Proving once again that there is no VC topic whatsoever that cannot be turned into an opportunity to bash homosexuals. This includes threads about salt.
12.2.2007 9:57pm
Norseman:
A teaspoon of salt for the best connection of this topic to the Israel/Palestine issue?
12.2.2007 11:36pm
A. Zarkov (mail):
Humans evolved in a sodium scarce and potassium rich environment. Not surprisingly, the human body purges potassium easily, but not sodium. But today Americans get too much sodium, and not enough potassium. The DASH diet augmented by sodium restriction showed a clear benefit in reducing hypertension over and above the benefits of the diet without restriction. Of course it’s still an open question as to whether sodium restriction actually prevents hypertension. I can see a clear public benefit to sodium restriction. The amount of salt added to food is horrendous. Take a look at the label on your jar of spaghetti source. The “Baja Fresh” restaurant chain adds a tremendous amount of salt to their food. Ask for the nutrition info and you will see. It’s very hard to eat in restaurants without getting dosed with sodium. One fix is to require restaurants to put the sodium content on the menu. Another is to simply regulate sodium. While I generally don’t like “nanny state” solutions to problems, this matter might be an exception. In any case since we are headed towards public funded health care, I’m afraid these legal restrictions are coming anywary.
12.3.2007 1:37am
Prufrock765 (mail):
good that someone already got the "cold dead hands" line in; but I can't believe that no one has offered up the "...only outlaws will have salt shakers..." shtick yet.
12.3.2007 9:21am
Ralph Phelan (mail):
A teaspoon of salt for the best connection of this topic to the Israel/Palestine issue?

CSPI is just pushing the usual "progressive" anti-Israel agenda, this time by seeking to reduce Israel's profits from Dead Sea salt production.
12.3.2007 9:27am
Mikeyes (mail):
There is no scientific proof that sodium in the diet causes high blood pressure.
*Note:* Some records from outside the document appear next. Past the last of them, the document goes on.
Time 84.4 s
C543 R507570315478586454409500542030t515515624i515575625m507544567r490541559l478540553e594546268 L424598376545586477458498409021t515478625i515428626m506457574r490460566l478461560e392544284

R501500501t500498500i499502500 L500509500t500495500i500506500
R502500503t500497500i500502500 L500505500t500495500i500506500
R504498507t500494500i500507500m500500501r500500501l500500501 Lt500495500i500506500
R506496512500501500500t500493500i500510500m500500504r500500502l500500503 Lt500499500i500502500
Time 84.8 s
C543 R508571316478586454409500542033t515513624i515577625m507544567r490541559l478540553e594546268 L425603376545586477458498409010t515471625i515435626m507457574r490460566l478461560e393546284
On the other hand, there is plenty of reason not to overuse sodium if you have high blodd pressure. But hypertension, while not a good thing to have, is long term in its effects and there is little proof that anything less than rigourous treatment helps the problem in the long run. Part of that is a good diet along with exercise, taking the proper medications, and being able to relax.
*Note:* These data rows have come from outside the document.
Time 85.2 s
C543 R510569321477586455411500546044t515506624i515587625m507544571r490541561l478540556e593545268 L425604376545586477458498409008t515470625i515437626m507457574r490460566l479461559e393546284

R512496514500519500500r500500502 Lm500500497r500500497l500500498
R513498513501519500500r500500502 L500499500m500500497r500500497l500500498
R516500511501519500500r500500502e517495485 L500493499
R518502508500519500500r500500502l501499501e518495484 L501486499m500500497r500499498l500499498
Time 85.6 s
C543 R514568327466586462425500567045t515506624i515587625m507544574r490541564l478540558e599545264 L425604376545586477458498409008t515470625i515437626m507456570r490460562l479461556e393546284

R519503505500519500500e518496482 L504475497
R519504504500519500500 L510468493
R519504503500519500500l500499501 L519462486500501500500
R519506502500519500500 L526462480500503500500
Most people have good sodium transport systems. (Where is the scientific proof for the assertion that we evolved with poor sodium handling abilities? While there are some people who are genetically susceptible to getting hypertension, black men, especially, it is not a universal human condition.) Thus they are able to handle the amounts of salt found in most foods today. Besides, the sodium content of all processed food sold in on the packaging somewhere, assuming you can figure it out. If you are on a salt restricted diet, do your homework.
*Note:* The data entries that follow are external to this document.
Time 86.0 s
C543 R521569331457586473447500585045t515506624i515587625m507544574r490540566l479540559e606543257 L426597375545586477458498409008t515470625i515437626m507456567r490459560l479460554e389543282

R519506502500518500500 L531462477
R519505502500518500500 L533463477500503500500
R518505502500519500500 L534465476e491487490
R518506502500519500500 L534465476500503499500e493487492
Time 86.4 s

Contrasting smoking bans and sodium bans seems like a waste of time to me. Smoking is clearly a risk to health. Second hand smoke may also be dangerous and the proof is a lot better than the so-called proof that sodium causes essential hypertension. In any case, to a non-smoker, second hand smoke is annoying like loud noises, fetid odors, and barking dogs. There ought to be a law against it anyway. Even if it does not effect health. There is no annoying component to salt.
12.3.2007 12:53pm
walter:
Before the smoking ban went into place, there were bars and clubs that were non-smoking. One I went to had a smoking section out the back door (on an enclosed patio). It was a nice area to cool off when you hot from dancing. After the ban, the back door was blocked off (The front door was > 25 ft from the patio) so that the patio could remain a smoking section. This make life harder for everyone, as the path from the front door was not covered and you would get rained on often (Welcome to the wet section of the PNW).